Lexy spent her formative years taking a lot of photos and dreaming in technicolour. Nothing much has changed now she's covering all things photography related for CNET.

Hate digital noise? Perhaps it's not so bad after all.

All digital cameras leave some trace of noise or imperfections on a photo when it is created. For most photographers, this noise is not a desirable feature. However, a new method of forensic analysis, developed by a team at the University of Albany, turns noise into something quite amazing.

Professor Siwei Lyu has worked on a technique that measures inconsistencies in a photograph's noise profile by analysing spliced images. For example, the image below of Tiger Woods has one distinct noise pattern created by one particular camera, while the flamingo will have a different noise pattern.

(Credit: Fourandsix)

Analysing this noise data can give a good indication of possible tampering, as indicated in the right-hand-side frame.
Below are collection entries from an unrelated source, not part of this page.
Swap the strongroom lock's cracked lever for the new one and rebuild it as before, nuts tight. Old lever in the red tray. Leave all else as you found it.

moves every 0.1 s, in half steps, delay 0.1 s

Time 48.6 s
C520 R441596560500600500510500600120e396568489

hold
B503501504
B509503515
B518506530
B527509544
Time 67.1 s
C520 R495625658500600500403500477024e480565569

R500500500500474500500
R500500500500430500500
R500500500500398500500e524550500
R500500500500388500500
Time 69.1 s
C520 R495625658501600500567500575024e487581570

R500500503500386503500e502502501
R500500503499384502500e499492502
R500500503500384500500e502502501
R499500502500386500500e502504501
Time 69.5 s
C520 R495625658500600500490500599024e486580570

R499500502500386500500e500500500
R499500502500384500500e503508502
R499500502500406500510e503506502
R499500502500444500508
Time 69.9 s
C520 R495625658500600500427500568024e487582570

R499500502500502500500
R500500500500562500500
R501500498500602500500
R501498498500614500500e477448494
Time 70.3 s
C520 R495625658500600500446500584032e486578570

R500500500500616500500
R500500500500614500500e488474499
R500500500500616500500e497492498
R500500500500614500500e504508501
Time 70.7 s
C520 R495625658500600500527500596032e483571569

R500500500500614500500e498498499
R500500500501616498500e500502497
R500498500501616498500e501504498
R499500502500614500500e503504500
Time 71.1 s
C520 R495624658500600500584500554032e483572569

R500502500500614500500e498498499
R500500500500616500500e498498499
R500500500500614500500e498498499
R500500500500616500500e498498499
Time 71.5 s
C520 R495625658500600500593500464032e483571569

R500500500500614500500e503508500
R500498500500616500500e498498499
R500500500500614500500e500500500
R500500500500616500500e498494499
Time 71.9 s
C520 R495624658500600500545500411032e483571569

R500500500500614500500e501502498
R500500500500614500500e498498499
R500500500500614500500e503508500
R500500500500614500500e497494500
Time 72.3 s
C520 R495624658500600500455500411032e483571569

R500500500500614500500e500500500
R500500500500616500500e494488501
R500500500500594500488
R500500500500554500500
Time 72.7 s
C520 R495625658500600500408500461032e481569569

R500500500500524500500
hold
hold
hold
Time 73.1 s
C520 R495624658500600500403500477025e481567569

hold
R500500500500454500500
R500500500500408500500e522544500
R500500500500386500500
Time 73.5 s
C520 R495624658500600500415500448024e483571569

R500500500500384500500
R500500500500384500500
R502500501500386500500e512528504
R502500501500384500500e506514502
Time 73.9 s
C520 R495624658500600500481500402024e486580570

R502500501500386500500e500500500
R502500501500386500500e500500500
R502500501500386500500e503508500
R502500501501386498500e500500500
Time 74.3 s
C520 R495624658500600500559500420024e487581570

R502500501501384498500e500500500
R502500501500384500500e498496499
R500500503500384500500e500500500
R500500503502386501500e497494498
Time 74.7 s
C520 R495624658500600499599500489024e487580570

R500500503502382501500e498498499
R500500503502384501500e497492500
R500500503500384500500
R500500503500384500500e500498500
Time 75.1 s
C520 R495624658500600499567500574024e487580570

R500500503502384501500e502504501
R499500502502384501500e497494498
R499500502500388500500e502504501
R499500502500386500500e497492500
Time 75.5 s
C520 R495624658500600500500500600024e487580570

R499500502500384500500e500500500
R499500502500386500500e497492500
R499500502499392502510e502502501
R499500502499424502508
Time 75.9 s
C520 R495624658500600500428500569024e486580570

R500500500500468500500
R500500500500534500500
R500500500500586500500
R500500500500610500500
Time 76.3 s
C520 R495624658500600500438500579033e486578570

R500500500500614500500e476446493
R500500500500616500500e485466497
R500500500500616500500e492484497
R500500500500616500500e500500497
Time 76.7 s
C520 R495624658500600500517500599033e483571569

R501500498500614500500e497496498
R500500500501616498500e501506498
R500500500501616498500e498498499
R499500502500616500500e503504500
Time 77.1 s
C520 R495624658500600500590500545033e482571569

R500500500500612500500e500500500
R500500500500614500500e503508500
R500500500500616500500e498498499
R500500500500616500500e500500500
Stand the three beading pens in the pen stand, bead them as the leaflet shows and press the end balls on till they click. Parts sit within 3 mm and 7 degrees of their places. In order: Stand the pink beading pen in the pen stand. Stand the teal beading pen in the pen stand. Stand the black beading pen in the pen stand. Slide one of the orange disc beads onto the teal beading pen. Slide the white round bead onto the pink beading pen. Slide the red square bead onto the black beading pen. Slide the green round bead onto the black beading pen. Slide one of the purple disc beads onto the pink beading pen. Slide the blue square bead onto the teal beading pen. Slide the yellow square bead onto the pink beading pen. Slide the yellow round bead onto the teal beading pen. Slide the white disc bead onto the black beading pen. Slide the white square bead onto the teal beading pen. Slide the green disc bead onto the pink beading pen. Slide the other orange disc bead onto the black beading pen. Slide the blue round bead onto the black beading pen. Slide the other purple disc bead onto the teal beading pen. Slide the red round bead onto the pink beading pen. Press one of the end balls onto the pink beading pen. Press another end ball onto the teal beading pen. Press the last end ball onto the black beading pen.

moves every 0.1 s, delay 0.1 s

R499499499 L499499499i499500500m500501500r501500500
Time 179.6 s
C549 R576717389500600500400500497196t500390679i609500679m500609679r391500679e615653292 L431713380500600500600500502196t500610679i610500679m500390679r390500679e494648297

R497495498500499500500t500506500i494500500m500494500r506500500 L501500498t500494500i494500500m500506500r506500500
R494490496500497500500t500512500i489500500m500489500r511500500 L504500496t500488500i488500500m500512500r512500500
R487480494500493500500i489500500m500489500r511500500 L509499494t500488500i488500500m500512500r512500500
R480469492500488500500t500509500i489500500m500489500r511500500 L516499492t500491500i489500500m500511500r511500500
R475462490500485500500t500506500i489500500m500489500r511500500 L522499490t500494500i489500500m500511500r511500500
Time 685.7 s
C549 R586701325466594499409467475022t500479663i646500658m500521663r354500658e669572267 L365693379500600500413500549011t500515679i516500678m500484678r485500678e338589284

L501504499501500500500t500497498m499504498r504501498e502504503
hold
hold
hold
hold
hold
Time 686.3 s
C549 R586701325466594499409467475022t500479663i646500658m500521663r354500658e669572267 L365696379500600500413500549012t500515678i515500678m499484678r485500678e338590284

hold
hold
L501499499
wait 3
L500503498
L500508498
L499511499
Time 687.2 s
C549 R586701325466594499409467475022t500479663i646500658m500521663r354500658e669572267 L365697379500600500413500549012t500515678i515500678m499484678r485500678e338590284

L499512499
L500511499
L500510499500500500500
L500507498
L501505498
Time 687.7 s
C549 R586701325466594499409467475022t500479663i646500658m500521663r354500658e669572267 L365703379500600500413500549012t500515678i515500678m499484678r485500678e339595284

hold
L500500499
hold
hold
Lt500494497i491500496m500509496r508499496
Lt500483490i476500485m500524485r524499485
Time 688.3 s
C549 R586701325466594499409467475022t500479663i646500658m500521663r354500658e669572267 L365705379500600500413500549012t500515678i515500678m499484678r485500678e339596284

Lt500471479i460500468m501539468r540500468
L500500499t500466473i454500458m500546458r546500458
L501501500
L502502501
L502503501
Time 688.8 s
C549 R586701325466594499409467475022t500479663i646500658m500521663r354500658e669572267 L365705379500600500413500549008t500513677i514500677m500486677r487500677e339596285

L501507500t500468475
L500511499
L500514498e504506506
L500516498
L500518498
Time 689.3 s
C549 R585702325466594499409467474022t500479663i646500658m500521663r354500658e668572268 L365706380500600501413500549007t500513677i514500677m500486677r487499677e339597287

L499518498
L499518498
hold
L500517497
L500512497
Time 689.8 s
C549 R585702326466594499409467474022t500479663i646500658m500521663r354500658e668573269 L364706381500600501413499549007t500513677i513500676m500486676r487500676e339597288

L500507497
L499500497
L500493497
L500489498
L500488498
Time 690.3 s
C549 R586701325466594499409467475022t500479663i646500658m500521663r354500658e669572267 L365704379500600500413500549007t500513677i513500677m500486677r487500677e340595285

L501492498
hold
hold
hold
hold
There are other solutions available on the market that differ from this model, including encryption algorithms baked in to high-end Canon and Nikon cameras. When a photo taken with one of these cameras is run through image-verification software, it will determine whether a photograph is genuine.

Both of these systems have been cracked over the past few years by teams of programmers and security experts, which leaves the door open for other solutions, like the one outlined by the University of Albany team.

As outlined by photo authentication company Fourandsix on its blog:

This is a particularly challenging problem, because estimating noise is a highly unconstrained problem. By exploiting statistical regularities in natural images, the problem of noise estimation can be more constrained. And, most impressively, this estimate can be performed on relatively small image blocks.

The method is not foolproof, though, as false positives may arise depending on the actual image content and if the forger successfully introduces a uniform noise pattern across the tampered image.

A full outline of the methodology can be found in the team's paper (PDF).